Publicly owned coal-fired power stations will become clean energy hubs by 2035 as Queensland intends to reduce energy system emissions by 96 per cent by 2040.
Clean energy and climate change are also central to international relationships, including key trading partners that want to cut emissions by using renewable hydrogen or ammonia, Mr McCallum said.
But there are headwinds, with Australia continuing its decline in the globally recognised Harvard Economic Complexity Index due to its reliance on mining and farming.
Australia is ranked 93rd out of 133 monitored countries, and the lowest of any OECD nation, after decades of decline in manufacturing activity.
The biggest customer for raw commodities is China, where Australian ingredients pour into factories and are sold back to consumers as electric cars, mobile phones, toys, clothes and clean energy equipment.
Fredrik Andren-Sandberg, an executive at clean energy giant Vestas, says there’s a “large reliance” on China for solar panels and components for wind turbines.
“The additional up you go within the worth chain, there is a heavy dominance of Chinese suppliers,” he said.
The embarrassing ranking in the widely respected benchmark means Australia is in the bottom half for projected growth in the capability to make complex items.
The nation comes in at 112th for economic growth out to 2031, at less than two per cent per year, according to the index.
And yet Australia[?] could move up the global food – and energy – chain as [?]it’s also a high-income[?] country ranked [?][?]ninth-richest on a per capita basis.
Victoria engineering firm Keppel Prince wants to manufacture wind towers for the state’s future offshore wind projects, rather than see parts continue to arrive at Portland from China, Vietnam and Indonesia.
Keppel boss Dan McKinna said it would be worthwhile for developers to pay a premium for local content, with government support.
At this point, Australia does not have a purpose-built wind tower manufacturing facility to match rivals with enormous capacity.
Local onshore wind tower manufacturers Keppel, and Tasmania’s Haywards, can make eight steel sections a week compared to 100 a week at large plants overseas.
Mr McKinna, who operates out of a converted particle board factory, says there’s no excuse for Australia not to be making wind towers at scale, particularly as global competition heats up.
Vestas has a 40 per cent market share in Australia for supplying wind farms and is in talks about using Australian steel because the Danish firm can no longer buy Russian steel or fabricate products in Ukraine to ship worldwide.
“Australia is like no different nation on earth,” Mr Andren-Sandberg said, referring to the vast land mass and scope for clean energy to power manufacturing.
While Vestas prefers local production, it’s “very, very uncompetitive” to manufacture in Australia, he added.
It’s also uncompetitive to manufacture in the United States, but the Biden administration has done something about this by offering production credits for clean energy companies to set up shop, Mr Andren-Sandberg noted.
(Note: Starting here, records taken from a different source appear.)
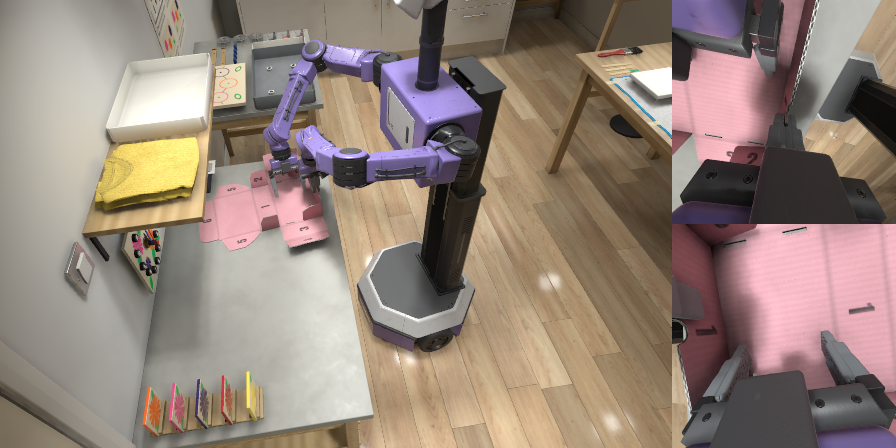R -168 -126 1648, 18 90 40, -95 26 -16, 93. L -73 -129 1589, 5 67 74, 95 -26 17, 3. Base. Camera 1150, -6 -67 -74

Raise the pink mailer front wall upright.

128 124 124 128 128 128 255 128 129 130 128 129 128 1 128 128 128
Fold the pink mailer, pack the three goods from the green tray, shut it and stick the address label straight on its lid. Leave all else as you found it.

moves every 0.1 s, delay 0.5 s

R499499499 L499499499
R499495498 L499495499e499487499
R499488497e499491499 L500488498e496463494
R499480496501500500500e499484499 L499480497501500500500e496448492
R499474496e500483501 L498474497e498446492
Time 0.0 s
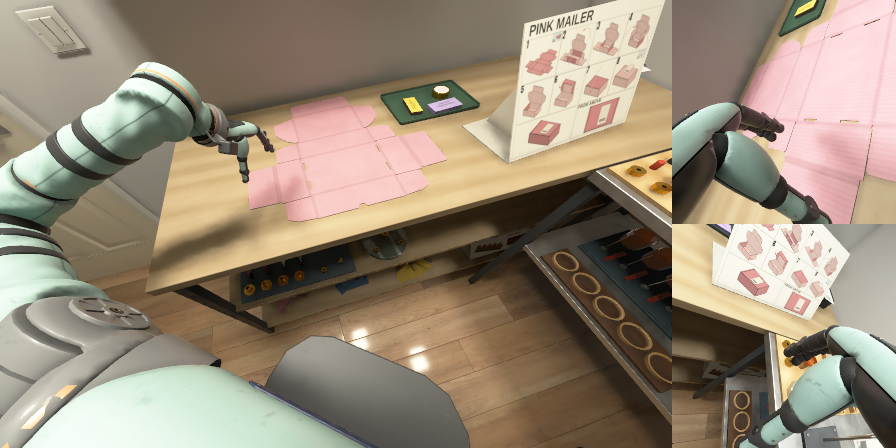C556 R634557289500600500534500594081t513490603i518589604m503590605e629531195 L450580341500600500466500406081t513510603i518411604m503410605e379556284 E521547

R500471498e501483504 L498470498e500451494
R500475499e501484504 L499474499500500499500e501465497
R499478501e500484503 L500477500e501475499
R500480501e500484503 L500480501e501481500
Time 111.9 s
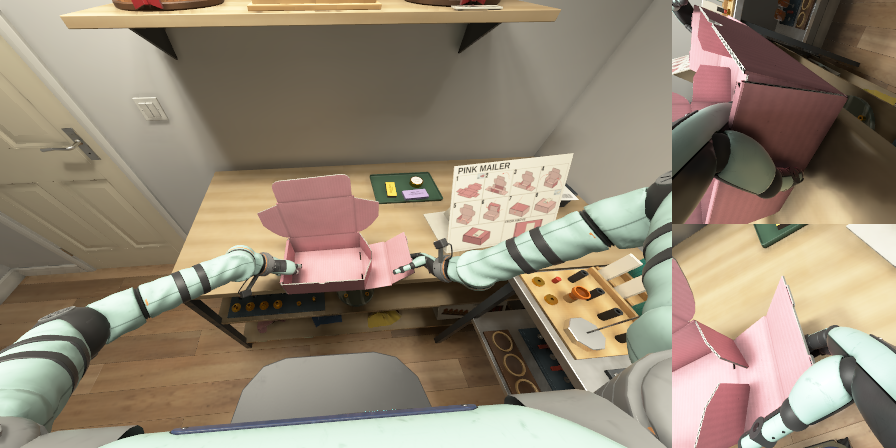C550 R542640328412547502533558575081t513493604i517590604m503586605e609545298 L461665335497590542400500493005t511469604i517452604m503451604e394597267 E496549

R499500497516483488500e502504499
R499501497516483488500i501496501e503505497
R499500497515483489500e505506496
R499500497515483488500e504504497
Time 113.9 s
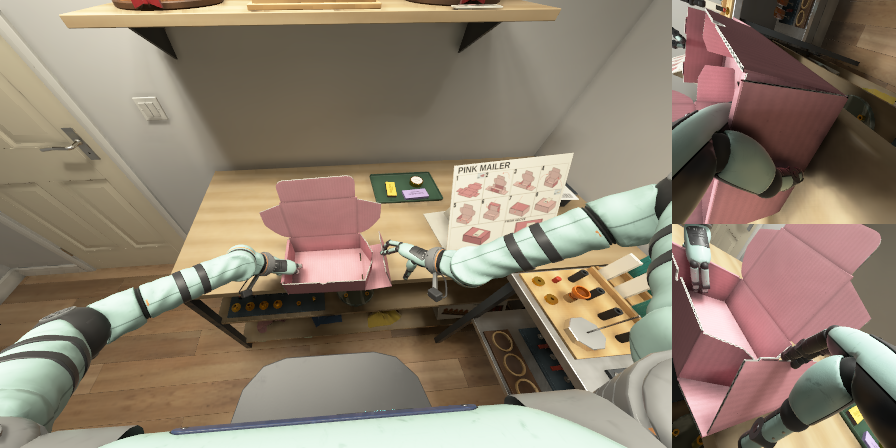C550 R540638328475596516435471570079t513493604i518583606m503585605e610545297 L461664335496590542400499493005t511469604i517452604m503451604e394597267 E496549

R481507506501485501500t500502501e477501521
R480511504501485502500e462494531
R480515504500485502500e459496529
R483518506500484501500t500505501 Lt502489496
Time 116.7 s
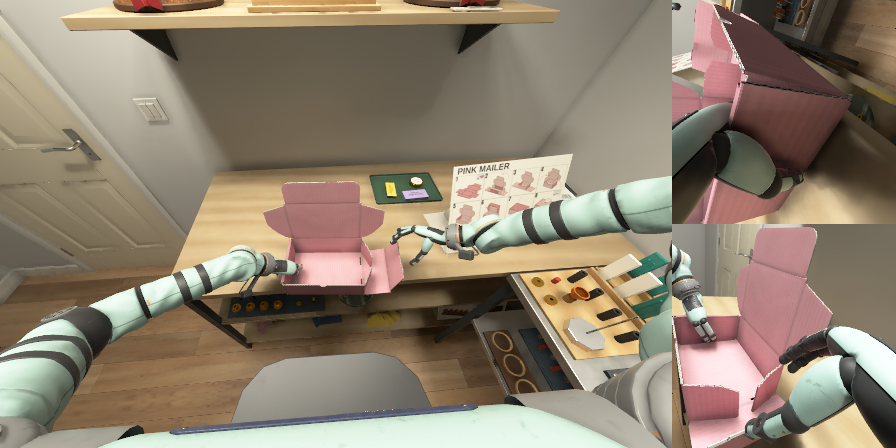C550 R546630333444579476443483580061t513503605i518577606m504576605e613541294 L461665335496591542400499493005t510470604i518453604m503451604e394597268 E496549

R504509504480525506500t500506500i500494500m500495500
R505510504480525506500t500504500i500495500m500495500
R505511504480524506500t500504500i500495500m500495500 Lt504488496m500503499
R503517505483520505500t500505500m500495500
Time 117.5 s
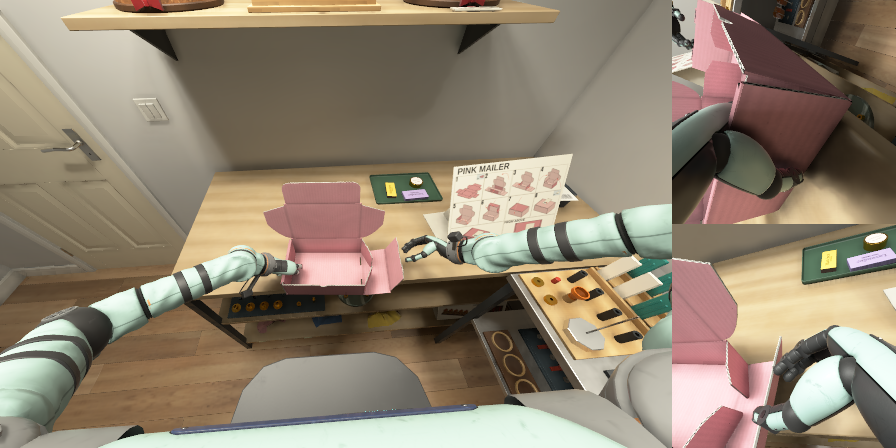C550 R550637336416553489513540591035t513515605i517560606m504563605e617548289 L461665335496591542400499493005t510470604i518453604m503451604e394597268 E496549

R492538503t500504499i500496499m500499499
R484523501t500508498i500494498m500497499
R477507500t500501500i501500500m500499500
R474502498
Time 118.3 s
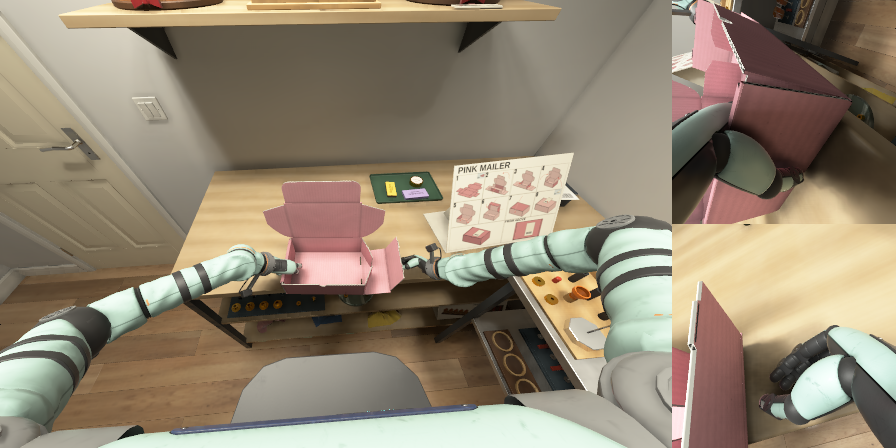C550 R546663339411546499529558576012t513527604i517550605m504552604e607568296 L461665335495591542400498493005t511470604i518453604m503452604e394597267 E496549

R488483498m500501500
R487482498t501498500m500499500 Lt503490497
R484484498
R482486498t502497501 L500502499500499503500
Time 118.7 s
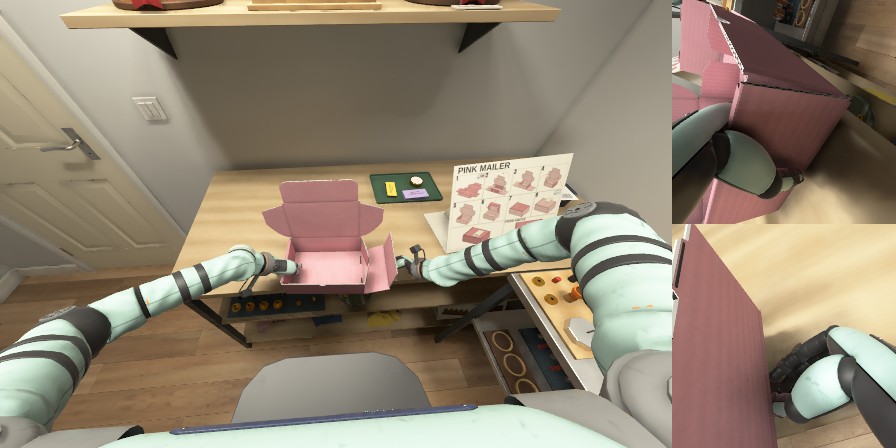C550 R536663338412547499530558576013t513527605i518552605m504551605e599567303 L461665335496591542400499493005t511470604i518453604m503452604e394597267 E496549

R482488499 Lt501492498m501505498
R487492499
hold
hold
Unions boss Michele O’Neil said Australia should also consider public ownership and equity stakes in new supply chains so future wealth is shared.
“If we miss out on this chance to turn into a renewable manufacturing powerhouse, we’ll be leaving jobs and wealth on the desk,” the ACTU president mentioned.
“There should not be a single employee made redundant by the phase-out of fossil fuels,” she said.
The energy market operator says the surge in renewable energy generation expected by 2050 needs to be connected by more than 10,000km of new transmission lines and 25,000 transmission towers – each needing up to 60 tonnes of steel.
Geoff Crittenden, CEO of Weld Australia, said Australia does not have the sovereign manufacturing capability to make this a reality.
“Without a large funding in native manufacturing, it won’t be achievable,” he said.
Mr Crittenden, an industry veteran, warned of the consequences of inaction.
“Even probably the most obtuse of us now perceive that local weather change is coming at us a lot tougher than we ever imagined,” he mentioned.
“I had my honeymoon on the Greek island of Rhodes, a phenomenal place. Now it is a hearth.”